By analyzing the frequencies of gravitational waves emitted by the merger, the LVK team was able to provide the best observational evidence captured to date for what is known as the black hole area theorem, an idea put forth by Stephen Hawking in 1971 that says the total surface areas of black holes cannot decrease.

When black holes merge, their masses combine, increasing the surface area. But they also lose energy in the form of gravitational waves. Additionally, the merger can cause the combined black hole to increase its spin, which leads to it having a smaller area. The black hole area theorem states that despite these competing factors, the total surface area must grow in size.

Later, Hawking and physicist Jacob Bekenstein concluded that a black hole's area is proportional to its entropy, or degree of disorder. The findings paved the way for later groundbreaking work in the field of quantum gravity, which attempts to unite two pillars of modern physics: general relativity and quantum physics.

In essence, the LIGO detection allowed the team to "hear" two black holes growing as they merged into one, verifying Hawking's theorem. (Virgo and KAGRA were offline during this particular observation.)

The initial black holes had a total surface area of 240,000 square kilometers (roughly the size of Oregon), while the final area was about 400,000 square kilometers (roughly the size of California)—a clear increase.

This chart plots discoveries made by the LIGO-Virgo-KAGRA (LVK) network since LIGO's first detection, in 2015, of gravitational waves emanating from a pair of colliding black holes. The detections consist mainly of black hole mergers, but a handful involve neutron stars (either black hole-neutron star collisions or neutron star-neutron star collisions). Credit: LIGO/Caltech/MIT/R. Hurt (IPAC)

This is the second test of the black hole area theorem; an initial test was performed in 2021 using data from the first GW150914 signal, but because that data was not as clean, the results had a confidence level of 95% as compared to 99.999% for the new data.
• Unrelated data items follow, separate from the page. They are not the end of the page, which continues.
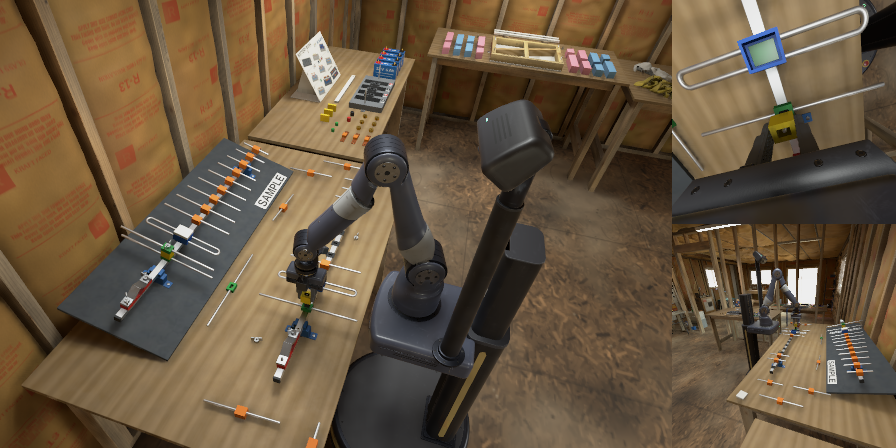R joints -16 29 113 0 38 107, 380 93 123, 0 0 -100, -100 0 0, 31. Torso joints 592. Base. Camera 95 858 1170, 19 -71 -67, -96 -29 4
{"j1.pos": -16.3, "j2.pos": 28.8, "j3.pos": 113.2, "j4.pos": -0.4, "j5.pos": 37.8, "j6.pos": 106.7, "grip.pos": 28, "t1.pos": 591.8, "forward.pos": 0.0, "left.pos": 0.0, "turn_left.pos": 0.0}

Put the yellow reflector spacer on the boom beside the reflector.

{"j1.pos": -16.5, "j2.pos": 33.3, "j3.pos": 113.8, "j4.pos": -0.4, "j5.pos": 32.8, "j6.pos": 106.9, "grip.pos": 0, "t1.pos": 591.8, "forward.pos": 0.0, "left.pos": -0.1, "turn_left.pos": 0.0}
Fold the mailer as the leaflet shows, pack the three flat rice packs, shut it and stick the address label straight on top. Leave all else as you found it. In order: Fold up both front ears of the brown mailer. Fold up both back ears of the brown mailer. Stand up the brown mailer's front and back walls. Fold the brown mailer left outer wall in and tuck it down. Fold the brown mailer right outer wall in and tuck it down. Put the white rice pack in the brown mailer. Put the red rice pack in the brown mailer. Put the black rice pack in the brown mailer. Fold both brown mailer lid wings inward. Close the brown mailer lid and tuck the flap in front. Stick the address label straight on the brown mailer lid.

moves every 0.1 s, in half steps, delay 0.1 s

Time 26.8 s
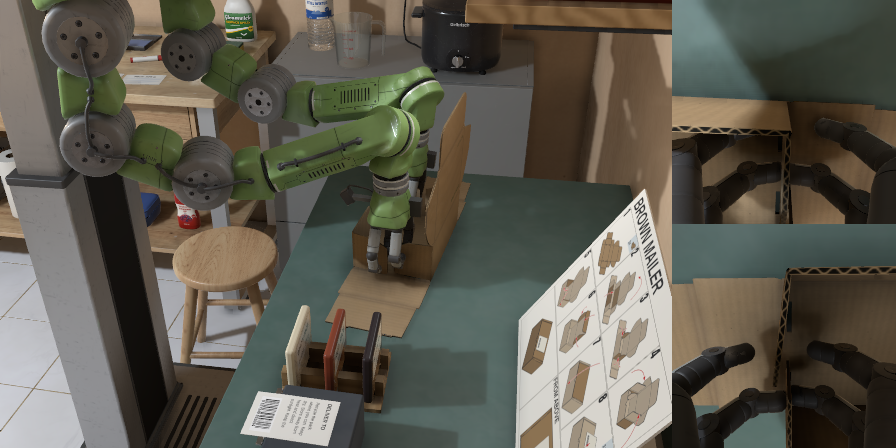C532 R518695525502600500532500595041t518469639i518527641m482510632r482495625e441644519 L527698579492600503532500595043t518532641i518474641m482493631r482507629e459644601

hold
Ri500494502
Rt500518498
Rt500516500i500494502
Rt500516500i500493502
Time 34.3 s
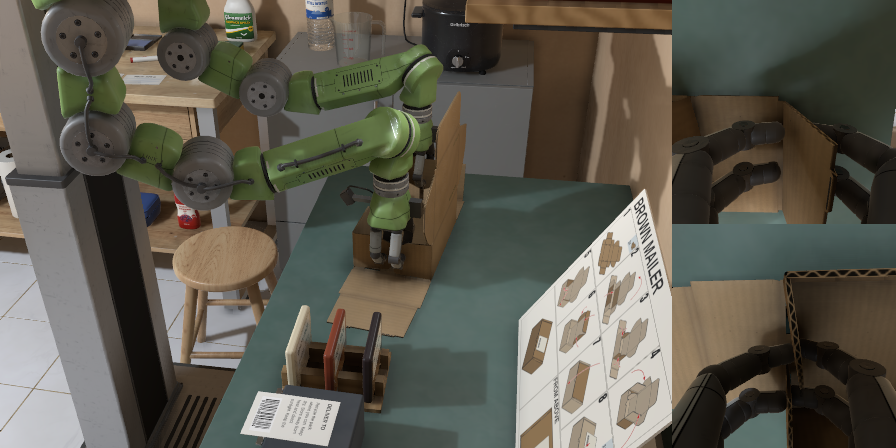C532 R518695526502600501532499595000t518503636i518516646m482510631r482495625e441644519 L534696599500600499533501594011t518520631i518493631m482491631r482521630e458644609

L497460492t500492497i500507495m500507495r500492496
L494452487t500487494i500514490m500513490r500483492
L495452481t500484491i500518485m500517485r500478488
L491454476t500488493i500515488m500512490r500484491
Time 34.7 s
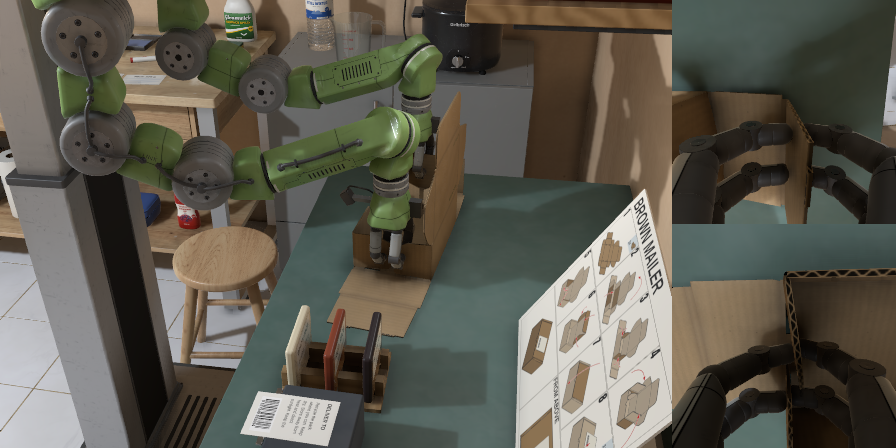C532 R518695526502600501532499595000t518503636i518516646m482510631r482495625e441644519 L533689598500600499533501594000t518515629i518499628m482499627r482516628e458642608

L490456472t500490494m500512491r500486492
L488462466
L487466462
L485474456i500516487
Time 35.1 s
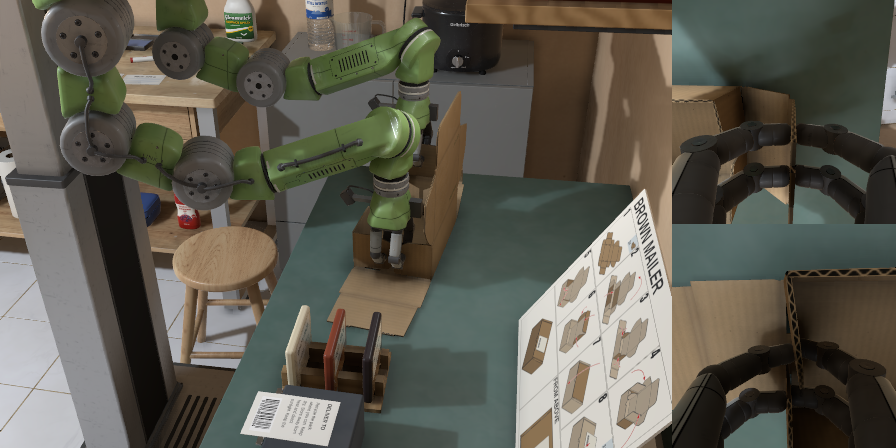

Thorne recalls Hawking phoning him to ask whether LIGO might be able to test his theorem immediately after he learned of the 2015 gravitational-wave detection. Hawking died in 2018 and sadly did not live to see his theory observationally verified. "If Hawking were alive, he would have reveled in seeing the area of the merged black holes increase," Thorne says.

The trickiest part of this type of analysis had to do with determining the final surface area of the merged black hole. The surface areas of pre-merger black holes can be more readily gleaned as the pair spiral together, roiling space-time and producing gravitational waves. But after the black holes coalesce, the signal is not as clearcut. During this so-called ringdown phase, the final black hole vibrates like a struck bell.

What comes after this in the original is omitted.